I just saw this classic clip reposted - general Wesley Clarke recounting (in shock) how he became aware that the US "Defence" Department planned to "take out" 7 countries, those being
Iraq
Syria
Lebanon
Libya
Somalia
Sudan
Iran
A simple before and after view of those countries now and twenty years ago tells its own story
Iran last on the list and always the prize they didn't quite dare go for yet.
The signs are there that Trump might just be the one to finish the list
'The Plan' referred to there is, of course, the Project for a New American Century when Rumsfeld and his goons were at the DoD. And I understand the conversation reported was from 2001 when they'd recently come to power and were full of themselves with what they were going to achieve.
Obviously Iraq was the one on that list they went for first and it was such a disaster - for the people of Iraq, for the US, for regional stability, for the stability of global geopolitics - that the idea of enforcing global US hegemony through military might was recognised as an over ambitious dream and PNAC folded in 2006 (naturally claiming 'job done').
Sudan also had plentiful problems in the PNAC period, but I'm not sure how much the Darfur civil war/genocide can be pinned on the US. Al-Bashir started the period having mutual emnity with the US, but came to heal in the war on terror and the janjaweed and other militias were supported by Libya, another country on the tick list.

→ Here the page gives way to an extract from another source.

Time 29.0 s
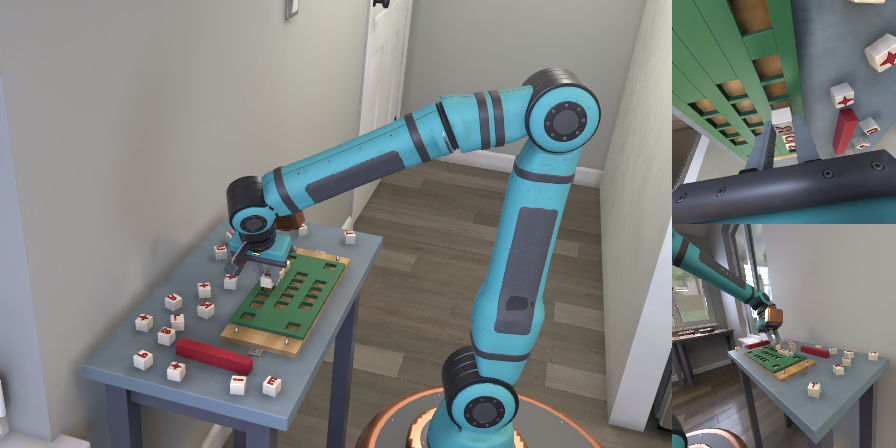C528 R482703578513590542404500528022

Somalia is a weird one to have on the list as by 2001 there was no functioning Somali state, the country having descended into warlordism. It's probably there because of the US's embarrassing failures there in the 90s.
With the end of the Bush administration in 2009 The Plan was probably dead, but that doesn't mean US geopolitical interests had changed and when opportunities arose for regime change in countries the US state dislikes Obama was happy to grab them.
So when the Benghazi revolution happened in Libya and Sarkozy & Cameron were jumping up and down saying something must be done the US was all
well okay then. The US was happy to bomb the Libyan rebels to victory against Ghaddafi without a thought for the consequences, which have been a disaster for the country and region.
When the uprising against Assad happened in Syria the US was happy to provide support to the rebels
When Netenyahu decided to invade Lebanon to destroy Hezbollah Biden has been happy to let him get on with it using US supplied weapons, making anyone else who might get involved back off with a carrier fleet or three.
But I'm not sure these post Bush actions are part of The Plan, rather business as usual post '45 US foreign policy promoting the US state's perceived strategic interests as the cost of uncountable lives and chaos.
Hawks in the US would love to go after Iran, but that's always been an awkward challenge for the US militarily and geographically. And it's complicated by the current world order with an assertively forward Russia, it's economy geared to war after their Ukrainian adventure (however that ends; badly for Ukraine presumably), being friendly with Iran and China in opposition to US aims of being global number one. Quite where all this will go with Trump's next presidency is anyone's guess.